TEMPO.CO, Jakarta - Majelis hakim Tindak Pidana Korupsi yang dipimpin Gusrizal tak sepakat dengan tim jaksa penuntut umum pimpinan Zet Tadung Allo dalam pertimbangan perbuatan tindak pidana korupsi yang dilakukan terdakwa kasus suap perkara kepailitan PT Skycamping Indonesia (SCI), Syarifuddin.
Dalam tuntutannya, jaksa menilai Syarifuddin melakukan tindak suap yang "aktif secara pasif". Sebab Syarif mengetahui aset yang seharusnya dijual secara budel tersebut dijual secara nonbudel oleh kurator SCI Puguh Wirawan, namun membiarkannya.
Baca Juga:
"Hal itu tidak dipertimbangkan hakim. Padahal perbuatan pasif tersebut pun adalah perbuatan aktif karena itu proses membiarkan. Seharusnya terdakwa sebagai hakim pengawas kan memperingatkan. Tidak apa-apa aset diubah menjadi nonbudel, namun harus lewat ketetapan pengadilan dulu," kata Zet di Pengadilan Tindak Pidana Korupsi Jakarta, Selasa, 28 Februari 2012.
Hakim, dalam putusannya yang dibacakan hari ini, menyatakan tak sependapat dengan penuntut umum, yang membandingkan Syarifuddin dengan jaksa yang berstatus terpidana kasus suap dana Bantuan Likuiditas Bank Indonesia (BLBI), Urip Tri Gunawan. "Terdakwa disebut melakukan suap pasif, sedangkan Urip suap aktif," ujar hakim Hugo. "Dalam hukum pidana tak dikenal suap aktif dan pasif."
Jaksa dan hakim juga berseberangan soal pembuktian terbalik terhadap harta Syarifuddin berupa mata uang asing senilai hampir Rp 2 miliar.

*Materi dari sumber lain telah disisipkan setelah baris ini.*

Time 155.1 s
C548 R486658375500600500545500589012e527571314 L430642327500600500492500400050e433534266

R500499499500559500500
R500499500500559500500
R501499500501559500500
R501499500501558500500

Duit yang didapat dari penggeledahan di rumah Syarifuddin itu sebelumnya disita Komisi Pemberantasan Korupsi.
Menurut hakim, uang itu akan dikembalikan ke Syarifuddin karena tidak masuk uang yang didakwakan jaksa. Putusan hakim sekaligus menolak permohonan jaksa agar dilakukan pembuktian terbalik terhadap duit asing Syarif. Pembuktian terbalik dinilai jaksa perlu diterapkan lantaran patut diduga uang itu didapat dari hasil tindak pidana.

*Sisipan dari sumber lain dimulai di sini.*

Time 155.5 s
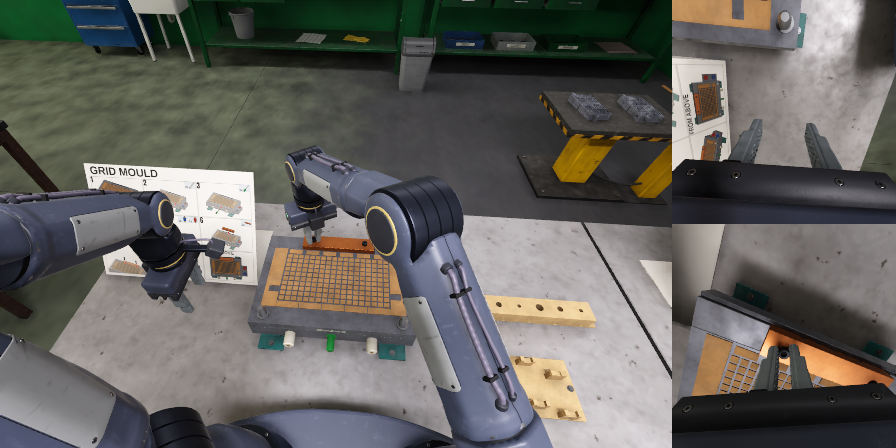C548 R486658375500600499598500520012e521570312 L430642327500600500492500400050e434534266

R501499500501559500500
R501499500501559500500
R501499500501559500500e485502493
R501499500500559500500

"Karena profil seorang pegawai negeri itu harus bersih dari korupsi, kolusi, dan nepotisme. Harta bendanya harus dibuktikan tidak berasal dari tindak pidana atau kejahatan," ujar Zet.
Dalam amar tuntutan Syarifuddin, jaksa meminta hakim menerapkan pembuktian terbalik terhadap harta Syarif yang disita KPK, yakni Rp 392 juta, US$ 116.128, Sin$ 245 ribu, 12.600 riel Kamboja, dan yen senilai 20 ribu. Apabila Syarif tidak bisa membuktikan hartanya bukan didapat dari tindak pidana, maka harta tersebut akan dirampas negara.
Dalam sidang hari ini, majelis hakim memutuskan Syarifuddin bersalah menerima suap. Ia dijatuhi hukuman empat tahun penjara dan denda Rp 150 juta subsider empat bulan kurungan. Vonis hakim lebih rendah dari tuntutan jaksa, dua puluh tahun penjara dan denda Rp 500 juta subsider enam bulan bui.